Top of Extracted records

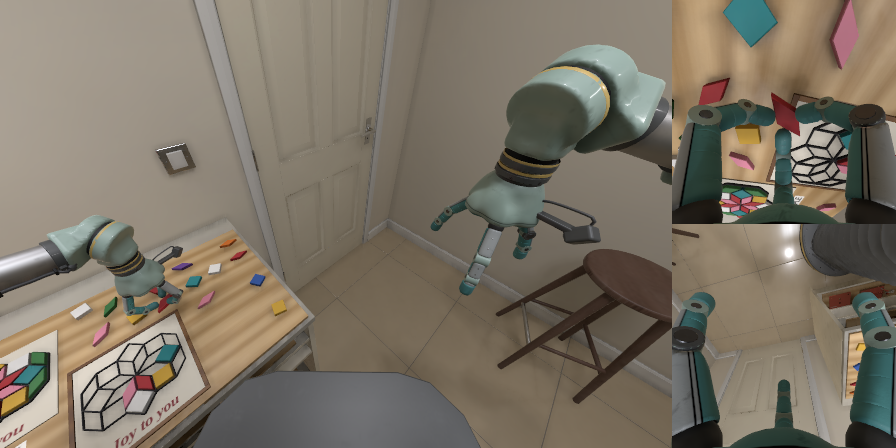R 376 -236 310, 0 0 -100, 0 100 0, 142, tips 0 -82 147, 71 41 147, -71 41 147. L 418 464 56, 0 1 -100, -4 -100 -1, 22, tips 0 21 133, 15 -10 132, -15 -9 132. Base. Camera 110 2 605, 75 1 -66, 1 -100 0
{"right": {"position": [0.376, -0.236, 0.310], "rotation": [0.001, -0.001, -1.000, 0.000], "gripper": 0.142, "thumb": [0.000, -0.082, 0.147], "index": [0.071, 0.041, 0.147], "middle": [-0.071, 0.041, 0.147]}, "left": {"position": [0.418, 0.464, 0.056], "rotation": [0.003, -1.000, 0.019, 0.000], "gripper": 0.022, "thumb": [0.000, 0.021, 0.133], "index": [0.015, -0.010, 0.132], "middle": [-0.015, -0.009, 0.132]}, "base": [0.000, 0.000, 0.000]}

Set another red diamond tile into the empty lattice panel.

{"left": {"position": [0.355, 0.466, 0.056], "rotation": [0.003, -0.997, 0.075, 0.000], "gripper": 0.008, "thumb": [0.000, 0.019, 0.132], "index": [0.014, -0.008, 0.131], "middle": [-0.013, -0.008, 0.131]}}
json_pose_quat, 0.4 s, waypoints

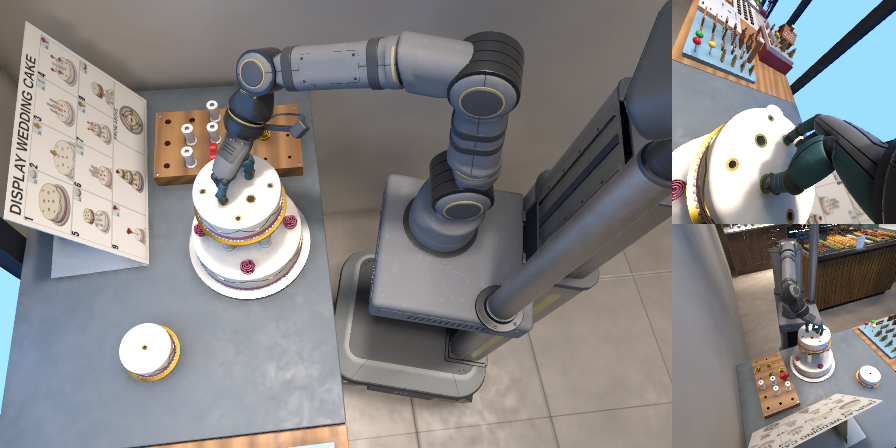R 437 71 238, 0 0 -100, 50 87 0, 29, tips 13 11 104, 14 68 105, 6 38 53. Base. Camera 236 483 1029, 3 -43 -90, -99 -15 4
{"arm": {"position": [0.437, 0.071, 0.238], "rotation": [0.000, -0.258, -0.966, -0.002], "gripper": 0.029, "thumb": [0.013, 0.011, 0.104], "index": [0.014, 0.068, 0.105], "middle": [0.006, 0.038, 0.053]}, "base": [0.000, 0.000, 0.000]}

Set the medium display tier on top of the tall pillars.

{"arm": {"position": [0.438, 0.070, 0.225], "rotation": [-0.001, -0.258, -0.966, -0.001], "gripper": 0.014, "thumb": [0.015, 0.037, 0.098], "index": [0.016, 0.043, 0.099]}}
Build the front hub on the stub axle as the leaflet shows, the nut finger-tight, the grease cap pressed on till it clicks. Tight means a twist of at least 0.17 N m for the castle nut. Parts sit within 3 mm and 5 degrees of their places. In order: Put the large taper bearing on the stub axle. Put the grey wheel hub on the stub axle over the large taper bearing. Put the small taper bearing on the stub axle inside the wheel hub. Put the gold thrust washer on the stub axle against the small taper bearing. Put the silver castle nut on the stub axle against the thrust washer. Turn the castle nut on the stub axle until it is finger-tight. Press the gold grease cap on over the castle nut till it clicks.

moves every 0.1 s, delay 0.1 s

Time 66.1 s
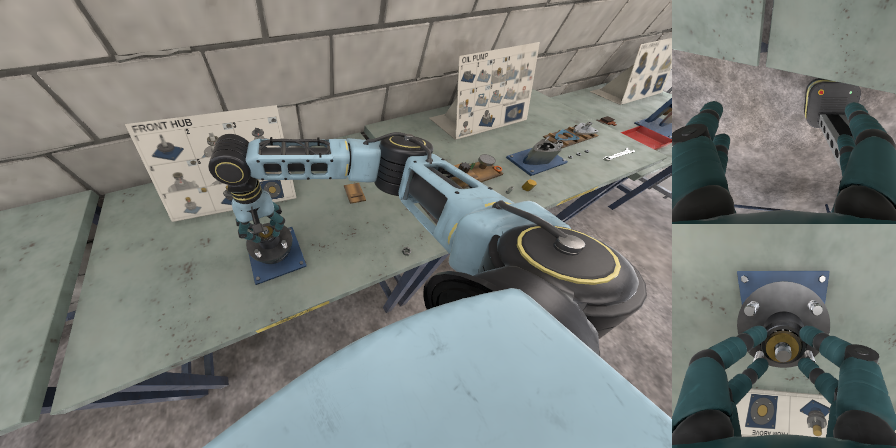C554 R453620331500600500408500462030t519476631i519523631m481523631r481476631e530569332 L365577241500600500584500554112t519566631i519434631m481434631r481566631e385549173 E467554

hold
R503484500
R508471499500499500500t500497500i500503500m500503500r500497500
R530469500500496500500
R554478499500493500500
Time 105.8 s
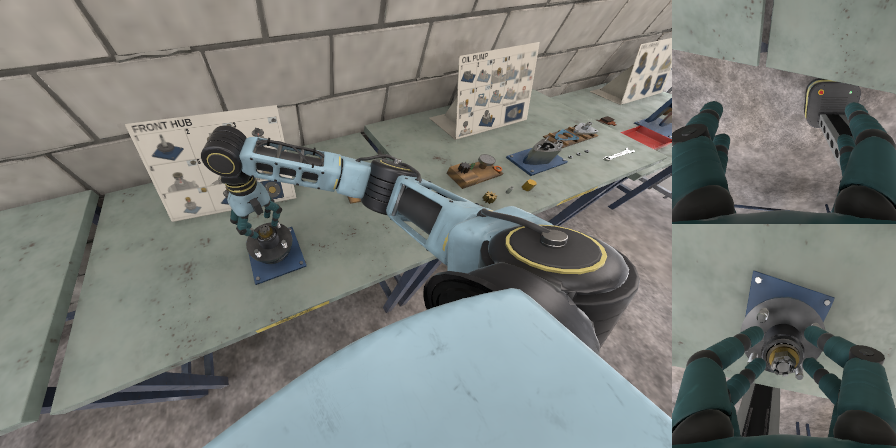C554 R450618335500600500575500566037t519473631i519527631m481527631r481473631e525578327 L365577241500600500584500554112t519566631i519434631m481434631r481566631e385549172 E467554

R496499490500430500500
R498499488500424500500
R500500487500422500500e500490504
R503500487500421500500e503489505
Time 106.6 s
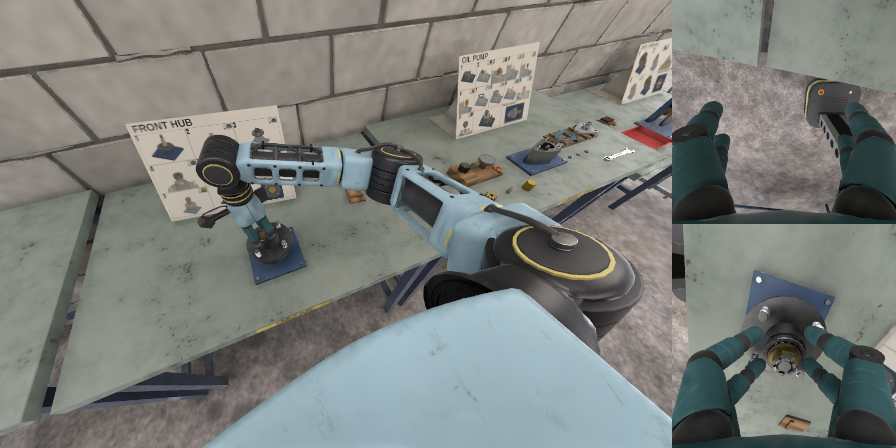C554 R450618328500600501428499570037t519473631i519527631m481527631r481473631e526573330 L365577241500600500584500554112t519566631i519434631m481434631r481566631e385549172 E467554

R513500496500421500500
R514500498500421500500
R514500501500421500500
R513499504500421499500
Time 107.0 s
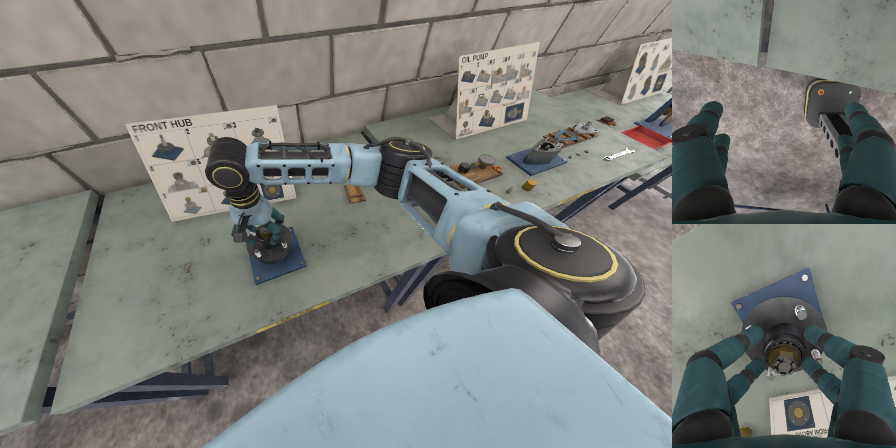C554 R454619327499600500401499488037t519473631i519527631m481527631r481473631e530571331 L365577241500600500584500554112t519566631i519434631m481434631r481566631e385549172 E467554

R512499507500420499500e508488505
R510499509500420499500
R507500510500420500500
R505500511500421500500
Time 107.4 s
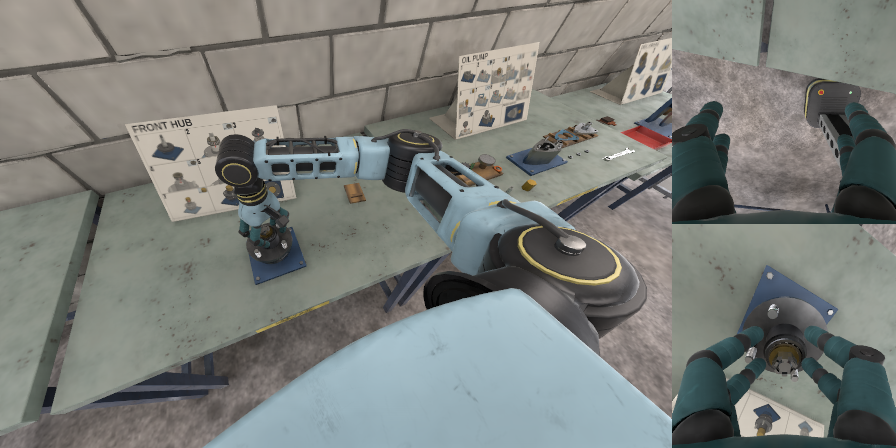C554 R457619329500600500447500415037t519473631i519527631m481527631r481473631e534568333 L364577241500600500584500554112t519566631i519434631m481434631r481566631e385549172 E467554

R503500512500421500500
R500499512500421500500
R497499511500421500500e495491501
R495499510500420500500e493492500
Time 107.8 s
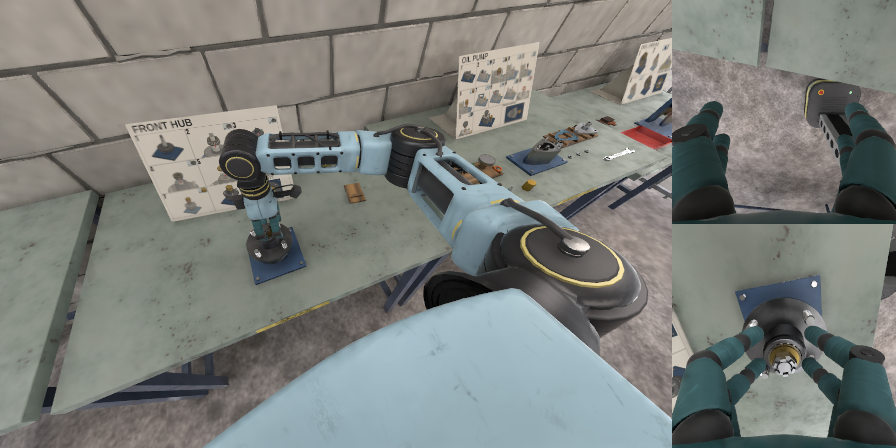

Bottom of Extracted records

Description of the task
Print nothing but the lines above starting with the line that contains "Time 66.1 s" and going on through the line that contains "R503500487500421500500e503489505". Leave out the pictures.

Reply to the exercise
Time 66.1 s
C554 R453620331500600500408500462030t519476631i519523631m481523631r481476631e530569332 L365577241500600500584500554112t519566631i519434631m481434631r481566631e385549173 E467554

hold
R503484500
R508471499500499500500t500497500i500503500m500503500r500497500
R530469500500496500500
R554478499500493500500
Time 105.8 s
C554 R450618335500600500575500566037t519473631i519527631m481527631r481473631e525578327 L365577241500600500584500554112t519566631i519434631m481434631r481566631e385549172 E467554

R496499490500430500500
R498499488500424500500
R500500487500422500500e500490504
R503500487500421500500e503489505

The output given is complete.